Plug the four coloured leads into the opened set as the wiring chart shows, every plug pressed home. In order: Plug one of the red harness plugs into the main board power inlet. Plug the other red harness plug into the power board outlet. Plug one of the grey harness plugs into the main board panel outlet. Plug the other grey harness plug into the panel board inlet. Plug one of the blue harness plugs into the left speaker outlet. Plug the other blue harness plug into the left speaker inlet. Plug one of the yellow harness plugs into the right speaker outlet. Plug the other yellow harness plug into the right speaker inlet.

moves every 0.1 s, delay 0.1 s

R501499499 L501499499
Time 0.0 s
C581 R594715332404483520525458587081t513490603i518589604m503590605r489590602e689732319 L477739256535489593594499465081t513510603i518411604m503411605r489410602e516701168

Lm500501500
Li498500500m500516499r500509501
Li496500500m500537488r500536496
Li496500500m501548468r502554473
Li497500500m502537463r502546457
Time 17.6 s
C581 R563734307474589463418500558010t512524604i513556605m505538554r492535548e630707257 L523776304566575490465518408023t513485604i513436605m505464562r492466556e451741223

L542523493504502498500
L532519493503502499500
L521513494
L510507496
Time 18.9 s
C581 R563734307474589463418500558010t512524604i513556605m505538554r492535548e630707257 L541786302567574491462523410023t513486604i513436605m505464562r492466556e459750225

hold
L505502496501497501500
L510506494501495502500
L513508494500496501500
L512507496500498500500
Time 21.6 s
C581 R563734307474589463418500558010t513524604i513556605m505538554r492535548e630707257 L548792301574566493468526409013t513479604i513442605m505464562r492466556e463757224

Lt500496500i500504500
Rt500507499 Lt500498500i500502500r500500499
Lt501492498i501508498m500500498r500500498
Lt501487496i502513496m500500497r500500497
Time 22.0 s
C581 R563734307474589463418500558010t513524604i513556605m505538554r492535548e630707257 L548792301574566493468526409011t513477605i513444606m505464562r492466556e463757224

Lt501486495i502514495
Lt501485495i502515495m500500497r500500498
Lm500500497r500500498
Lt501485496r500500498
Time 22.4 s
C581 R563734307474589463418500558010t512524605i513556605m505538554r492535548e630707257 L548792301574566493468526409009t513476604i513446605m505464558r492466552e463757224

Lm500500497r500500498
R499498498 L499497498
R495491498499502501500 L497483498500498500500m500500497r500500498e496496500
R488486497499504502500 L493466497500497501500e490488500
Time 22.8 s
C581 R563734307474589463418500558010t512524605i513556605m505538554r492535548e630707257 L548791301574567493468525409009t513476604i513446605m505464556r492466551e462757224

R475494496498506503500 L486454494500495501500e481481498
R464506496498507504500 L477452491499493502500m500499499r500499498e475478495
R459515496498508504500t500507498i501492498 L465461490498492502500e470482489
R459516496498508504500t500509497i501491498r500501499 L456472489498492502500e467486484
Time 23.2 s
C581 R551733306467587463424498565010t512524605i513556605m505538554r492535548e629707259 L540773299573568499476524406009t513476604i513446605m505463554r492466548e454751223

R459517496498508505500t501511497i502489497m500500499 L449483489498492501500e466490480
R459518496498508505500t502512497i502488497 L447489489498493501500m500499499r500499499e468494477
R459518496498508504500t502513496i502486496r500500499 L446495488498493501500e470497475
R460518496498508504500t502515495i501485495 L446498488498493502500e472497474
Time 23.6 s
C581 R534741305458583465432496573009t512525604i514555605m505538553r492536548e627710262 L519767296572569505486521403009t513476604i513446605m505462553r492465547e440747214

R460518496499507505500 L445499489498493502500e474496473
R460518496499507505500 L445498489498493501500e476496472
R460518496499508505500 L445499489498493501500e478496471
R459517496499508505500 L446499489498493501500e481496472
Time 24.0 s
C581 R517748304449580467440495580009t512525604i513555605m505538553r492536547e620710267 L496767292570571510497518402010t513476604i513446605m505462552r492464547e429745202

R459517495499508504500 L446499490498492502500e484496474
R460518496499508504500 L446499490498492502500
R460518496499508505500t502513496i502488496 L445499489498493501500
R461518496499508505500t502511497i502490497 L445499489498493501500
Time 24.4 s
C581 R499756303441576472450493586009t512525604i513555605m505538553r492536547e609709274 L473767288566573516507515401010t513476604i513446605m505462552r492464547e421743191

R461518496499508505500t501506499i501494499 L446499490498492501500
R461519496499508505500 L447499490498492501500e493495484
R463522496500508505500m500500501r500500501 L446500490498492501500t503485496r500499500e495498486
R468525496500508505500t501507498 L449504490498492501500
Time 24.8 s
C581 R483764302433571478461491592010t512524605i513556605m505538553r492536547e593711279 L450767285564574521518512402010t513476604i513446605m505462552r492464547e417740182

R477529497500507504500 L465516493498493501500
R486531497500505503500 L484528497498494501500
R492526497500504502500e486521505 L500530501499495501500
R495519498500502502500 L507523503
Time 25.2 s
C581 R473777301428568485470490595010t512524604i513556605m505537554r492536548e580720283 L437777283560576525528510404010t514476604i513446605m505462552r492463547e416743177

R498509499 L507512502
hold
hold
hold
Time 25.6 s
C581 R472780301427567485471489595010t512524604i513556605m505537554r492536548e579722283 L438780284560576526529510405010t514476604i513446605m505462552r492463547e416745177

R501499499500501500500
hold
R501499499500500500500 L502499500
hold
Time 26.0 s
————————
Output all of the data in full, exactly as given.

Plug the four coloured leads into the opened set as the wiring chart shows, every plug pressed home. In order: Plug one of the red harness plugs into the main board power inlet. Plug the other red harness plug into the power board outlet. Plug one of the grey harness plugs into the main board panel outlet. Plug the other grey harness plug into the panel board inlet. Plug one of the blue harness plugs into the left speaker outlet. Plug the other blue harness plug into the left speaker inlet. Plug one of the yellow harness plugs into the right speaker outlet. Plug the other yellow harness plug into the right speaker inlet.

moves every 0.1 s, delay 0.1 s

R501499499 L501499499
Time 0.0 s
C581 R594715332404483520525458587081t513490603i518589604m503590605r489590602e689732319 L477739256535489593594499465081t513510603i518411604m503411605r489410602e516701168

Lm500501500
Li498500500m500516499r500509501
Li496500500m500537488r500536496
Li496500500m501548468r502554473
Li497500500m502537463r502546457
Time 17.6 s
C581 R563734307474589463418500558010t512524604i513556605m505538554r492535548e630707257 L523776304566575490465518408023t513485604i513436605m505464562r492466556e451741223

L542523493504502498500
L532519493503502499500
L521513494
L510507496
Time 18.9 s
C581 R563734307474589463418500558010t512524604i513556605m505538554r492535548e630707257 L541786302567574491462523410023t513486604i513436605m505464562r492466556e459750225

hold
L505502496501497501500
L510506494501495502500
L513508494500496501500
L512507496500498500500
Time 21.6 s
C581 R563734307474589463418500558010t513524604i513556605m505538554r492535548e630707257 L548792301574566493468526409013t513479604i513442605m505464562r492466556e463757224

Lt500496500i500504500
Rt500507499 Lt500498500i500502500r500500499
Lt501492498i501508498m500500498r500500498
Lt501487496i502513496m500500497r500500497
Time 22.0 s
C581 R563734307474589463418500558010t513524604i513556605m505538554r492535548e630707257 L548792301574566493468526409011t513477605i513444606m505464562r492466556e463757224

Lt501486495i502514495
Lt501485495i502515495m500500497r500500498
Lm500500497r500500498
Lt501485496r500500498
Time 22.4 s
C581 R563734307474589463418500558010t512524605i513556605m505538554r492535548e630707257 L548792301574566493468526409009t513476604i513446605m505464558r492466552e463757224

Lm500500497r500500498
R499498498 L499497498
R495491498499502501500 L497483498500498500500m500500497r500500498e496496500
R488486497499504502500 L493466497500497501500e490488500
Time 22.8 s
C581 R563734307474589463418500558010t512524605i513556605m505538554r492535548e630707257 L548791301574567493468525409009t513476604i513446605m505464556r492466551e462757224

R475494496498506503500 L486454494500495501500e481481498
R464506496498507504500 L477452491499493502500m500499499r500499498e475478495
R459515496498508504500t500507498i501492498 L465461490498492502500e470482489
R459516496498508504500t500509497i501491498r500501499 L456472489498492502500e467486484
Time 23.2 s
C581 R551733306467587463424498565010t512524605i513556605m505538554r492535548e629707259 L540773299573568499476524406009t513476604i513446605m505463554r492466548e454751223

R459517496498508505500t501511497i502489497m500500499 L449483489498492501500e466490480
R459518496498508505500t502512497i502488497 L447489489498493501500m500499499r500499499e468494477
R459518496498508504500t502513496i502486496r500500499 L446495488498493501500e470497475
R460518496498508504500t502515495i501485495 L446498488498493502500e472497474
Time 23.6 s
C581 R534741305458583465432496573009t512525604i514555605m505538553r492536548e627710262 L519767296572569505486521403009t513476604i513446605m505462553r492465547e440747214

R460518496499507505500 L445499489498493502500e474496473
R460518496499507505500 L445498489498493501500e476496472
R460518496499508505500 L445499489498493501500e478496471
R459517496499508505500 L446499489498493501500e481496472
Time 24.0 s
C581 R517748304449580467440495580009t512525604i513555605m505538553r492536547e620710267 L496767292570571510497518402010t513476604i513446605m505462552r492464547e429745202

R459517495499508504500 L446499490498492502500e484496474
R460518496499508504500 L446499490498492502500
R460518496499508505500t502513496i502488496 L445499489498493501500
R461518496499508505500t502511497i502490497 L445499489498493501500
Time 24.4 s
C581 R499756303441576472450493586009t512525604i513555605m505538553r492536547e609709274 L473767288566573516507515401010t513476604i513446605m505462552r492464547e421743191

R461518496499508505500t501506499i501494499 L446499490498492501500
R461519496499508505500 L447499490498492501500e493495484
R463522496500508505500m500500501r500500501 L446500490498492501500t503485496r500499500e495498486
R468525496500508505500t501507498 L449504490498492501500
Time 24.8 s
C581 R483764302433571478461491592010t512524605i513556605m505538553r492536547e593711279 L450767285564574521518512402010t513476604i513446605m505462552r492464547e417740182

R477529497500507504500 L465516493498493501500
R486531497500505503500 L484528497498494501500
R492526497500504502500e486521505 L500530501499495501500
R495519498500502502500 L507523503
Time 25.2 s
C581 R473777301428568485470490595010t512524604i513556605m505537554r492536548e580720283 L437777283560576525528510404010t514476604i513446605m505462552r492463547e416743177

R498509499 L507512502
hold
hold
hold
Time 25.6 s
C581 R472780301427567485471489595010t512524604i513556605m505537554r492536548e579722283 L438780284560576526529510405010t514476604i513446605m505462552r492463547e416745177

R501499499500501500500
hold
R501499499500500500500 L502499500
hold
Time 26.0 s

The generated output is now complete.